ジャングルはうっそうと植物が茂っていました。背の高い木が枝を広げて空を覆いつくしています。昼間でもここは薄暗いでしょう。いたるところでツタが垂れ下がっています。そのツタが揺れて、何かが飛び立ちました。その黒い塊を目で追うと、ツタからツタへ飛び移り、枝を走っているのです。
それに気づくと、同じような動きがあちこちで見つかりました。皆同じ方向に進んでいるように見えました。動きは木の上だけではありません。茂みが揺れて飛び出してきたのは立派な角を持った鹿ではありませんか。
「ウサギでヤすよ、ぴょんた。」
もこりんが指さして言いました。その先にピョンピョン飛び跳ねていくウサギがいました。一匹だけではありません。明らかに皆同じ方向に向かっているのです。

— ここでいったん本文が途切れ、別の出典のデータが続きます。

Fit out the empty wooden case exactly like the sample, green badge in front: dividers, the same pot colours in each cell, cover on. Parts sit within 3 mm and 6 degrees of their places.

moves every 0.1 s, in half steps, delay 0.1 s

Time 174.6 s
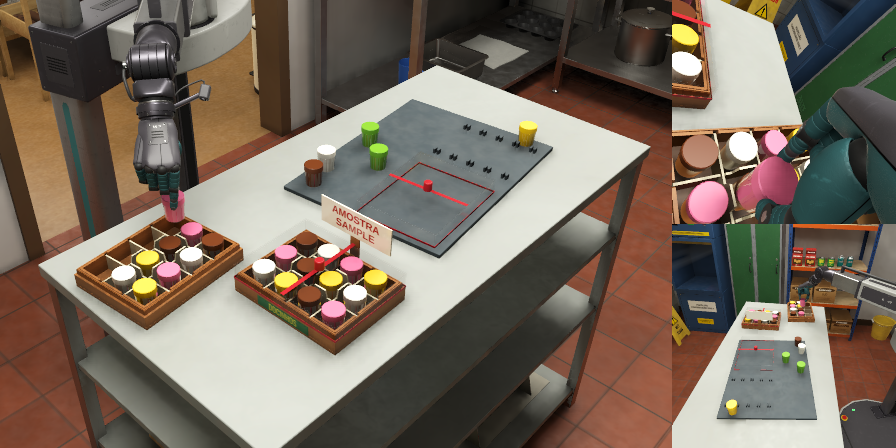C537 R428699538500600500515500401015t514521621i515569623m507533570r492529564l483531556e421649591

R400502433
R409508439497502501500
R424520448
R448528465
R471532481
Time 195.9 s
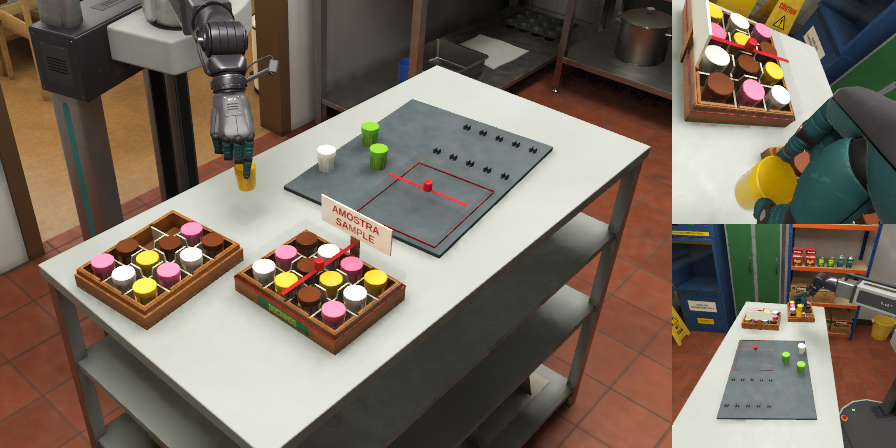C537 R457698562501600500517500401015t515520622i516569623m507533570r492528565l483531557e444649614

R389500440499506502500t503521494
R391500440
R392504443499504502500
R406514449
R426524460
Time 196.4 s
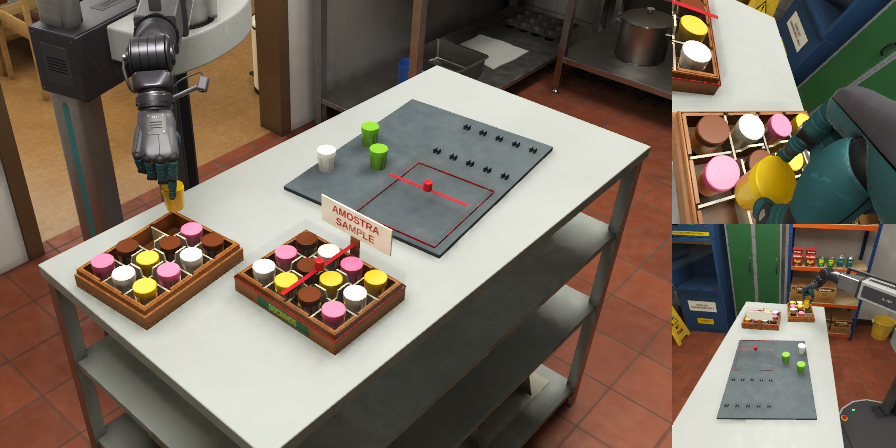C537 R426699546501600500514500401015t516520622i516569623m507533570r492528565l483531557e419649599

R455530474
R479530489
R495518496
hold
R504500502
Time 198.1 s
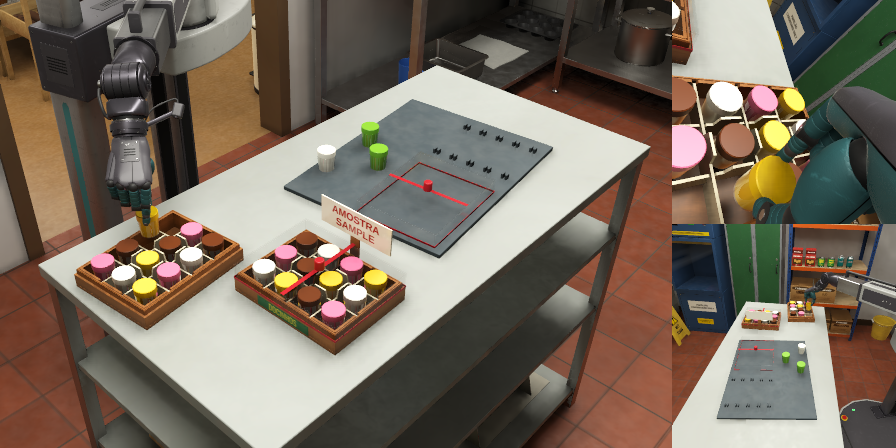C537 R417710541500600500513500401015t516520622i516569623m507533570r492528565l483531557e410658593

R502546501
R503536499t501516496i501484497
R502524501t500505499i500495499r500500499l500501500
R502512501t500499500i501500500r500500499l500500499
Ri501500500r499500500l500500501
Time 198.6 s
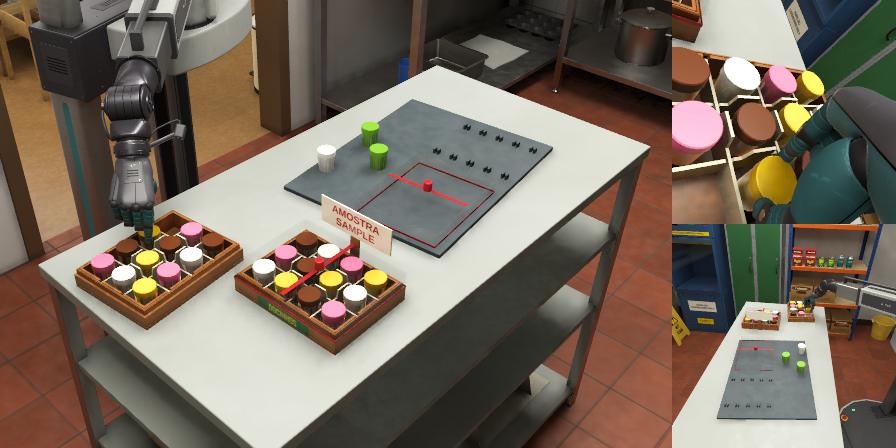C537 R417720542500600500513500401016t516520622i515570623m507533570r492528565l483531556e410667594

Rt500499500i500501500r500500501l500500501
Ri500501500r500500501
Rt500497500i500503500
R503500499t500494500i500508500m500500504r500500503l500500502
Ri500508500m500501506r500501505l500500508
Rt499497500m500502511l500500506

スケール号はその動物たちに交じって、走りました。いつの間にかスケール号の横にはクロヒョウが並走しているのです。走るにしたがって、動物たちの数が増えているようです。
ギャーギャーギャー、キーッツ、クオーツ、キーッツ、
泣いているような動物の声がさらに大きく聞こえました。動物たちは明らかにその声に向かって急いでいるようなのです。
「何か異変があったに違いない。」
「あの奇妙な声が動物たちを呼んでいるのでしょうか。」
「ストレンジには、世界の最後に動物たちは皆同じ方向に走って海に飛び込むという話があるのだが。」
「世界の最後・・・今がそれなのですか。」
ピョンタは自分と同じウサギの姿を見てから、必死で走っている動物たちに特別の思いを持ったのでしょう。心配でならないという気持ちが自慢の耳に現れて片方が折れ曲がっています。
ギャーギャーギャー、ギャーキーッツ、クオーツ、キーッツ、クオーツ
声がすぐそばで聞こえました。
密林の籔が途切れて、ジャングルの中に大きな樹木のドームが現れたのです。空は木の枝と絡まったツタで覆われた広い空間になっています。その中央に動物たちが大きな輪を作っていました。周辺の木の枝には鳥が押し合いながら止まっています。スケール号は迷わず動物たちの輪の中に入っていきました。足の隙間をぬって進んでいくと、その中央に真っ白な動物が横たわっています。その背中やわき腹に何本も矢が刺さっているのです。痛みに耐えながら立ち上がろうともがき、頭をもたげました。その頭には枯れ枝のような角をいただいているではありませんか。それは大きな白い鹿だったのです。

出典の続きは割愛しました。